您可以通过以下几种方式使用ACS提供的best-effort实例，进一步降低CI/CD流程中的作业成本。

配置全局或工程维度使用best-effort实例。

建议您全局默认采用best-effort类型，部分特殊场景按需覆盖配置使用其他实例类型。

通过runners配置进行全局配置。

...
runners:
  config: |
    [[runners]]
      [runners.kubernetes]
        ...
        pod_labels_overwrite_allowed = ".*" #允许工程内通过variable覆盖Labels
      [[runners.kubernetes.pod_labels]]
      "app" = "acs-gitlab-runner"
      "alibabacloud.com/compute-class" = "general-purpose"
      "alibabacloud.com/compute-qos" = "best-effort" #声明使用best-effort型
...

您也可以在每个仓库下通过gitlab-ci.yml进行按需配置，例如使用Kaniko以非特权模式进行镜像构建中的variables配置。

配置ResourcePolicy，提高弹性确定性。

ResourcePolicy可以提供自定义的调度策略，您可以使用其提供的成本优先策略，对CI作业优先使用best-effort实例。当地域内此实例类型售罄时，可以自动降级至default型实例，确保CI作业的连续可用。

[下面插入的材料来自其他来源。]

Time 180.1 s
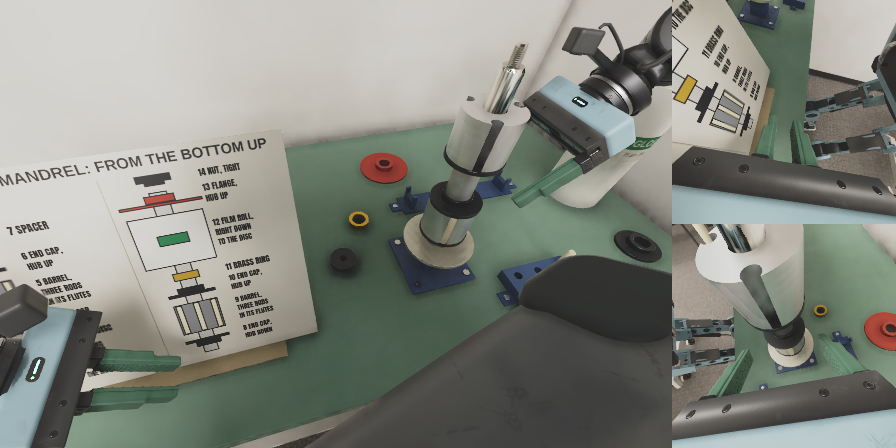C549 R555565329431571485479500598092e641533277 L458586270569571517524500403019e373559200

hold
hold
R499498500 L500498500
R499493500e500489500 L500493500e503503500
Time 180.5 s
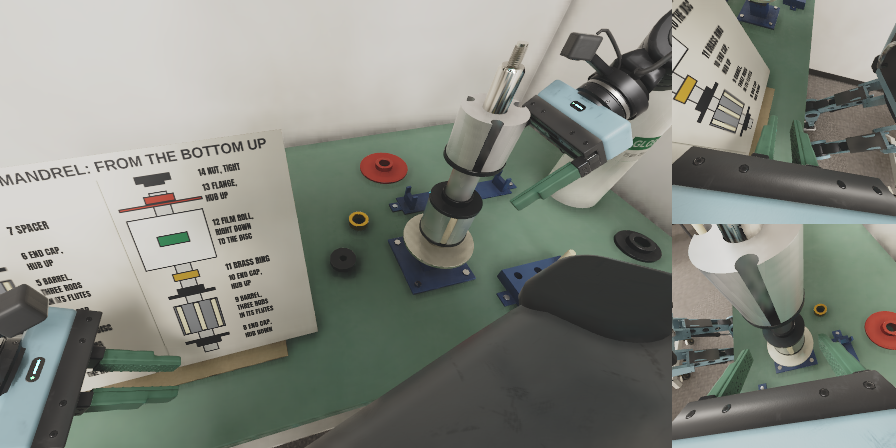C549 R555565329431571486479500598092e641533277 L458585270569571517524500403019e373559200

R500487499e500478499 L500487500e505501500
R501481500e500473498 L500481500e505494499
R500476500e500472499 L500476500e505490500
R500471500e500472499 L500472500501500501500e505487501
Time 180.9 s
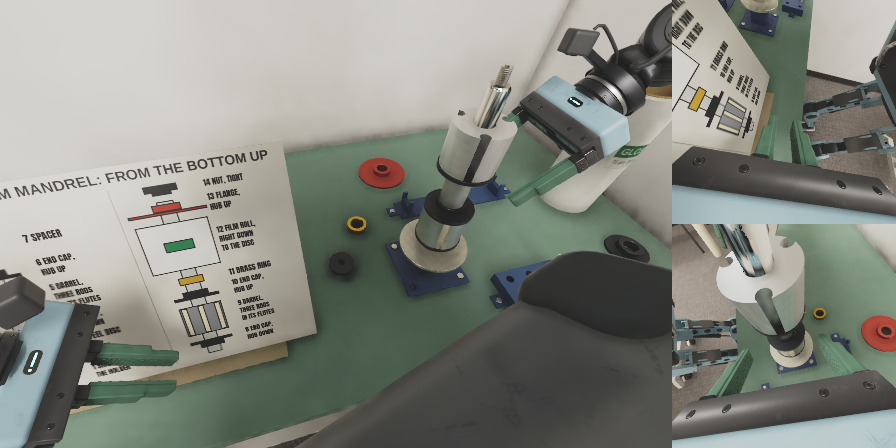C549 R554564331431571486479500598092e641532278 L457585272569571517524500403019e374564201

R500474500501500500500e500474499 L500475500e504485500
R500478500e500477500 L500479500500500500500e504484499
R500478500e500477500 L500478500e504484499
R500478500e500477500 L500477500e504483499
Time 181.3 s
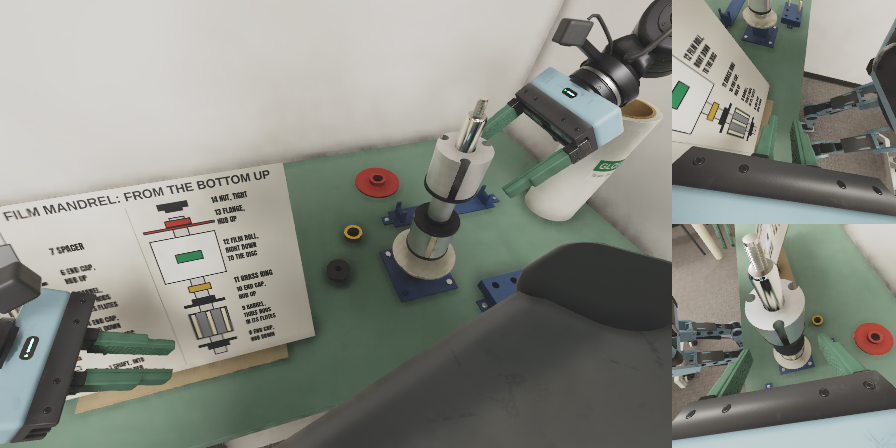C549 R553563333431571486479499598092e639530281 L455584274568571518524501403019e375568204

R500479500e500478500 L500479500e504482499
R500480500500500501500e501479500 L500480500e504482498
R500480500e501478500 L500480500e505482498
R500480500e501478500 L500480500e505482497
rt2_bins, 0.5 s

apiVersion: scheduling.alibabacloud.com/v1alpha1
kind: ResourcePolicy
metadata:
  name: rp-demo
  namespace: default
spec:
  selector: # 在selector中标记Pod，表示带有app=stress标签的Pod将遵循此调度策略
    app: acs-gitlab-runner
  units: # 在units中定义调度顺序
  - resource: acs # 优先申请best-effort类型的资源
    podLabels:
      alibabacloud.com/compute-class: general-purpose
      alibabacloud.com/compute-qos: best-effort
  - resource: acs # 前者库存不足时，申请default类型的资源
    podLabels:
      alibabacloud.com/compute-class: general-purpose
      alibabacloud.com/compute-qos: default

FAQ

当Manager Pod重建或重启时，如何处理集群内出现Pod残留？

问题原因

一种可能的情况是，重启或重建Manager Pod后使用了和之前不同的一个RunnerToken进行启动，RunnerToken作为唯一的身份标识信息，当产生变化后，无法继续接管原有的作业Pod。

解决办法

您可以在GitLab控制台重新创建Runner并将RunnerToken持久化到安装的配置文件中。
如果是通过registrationToken在启动期间进行的Runner注册，建议挂载一个Secret，并将首次注册产生的Token信息持久化到Secret中，确保每次重启时优先进行读取操作。
建议开启featureGate FF_USE_POD_ACTIVE_DEADLINE_SECONDS，为每个worker增加TTL，作为备用的资源回收策略。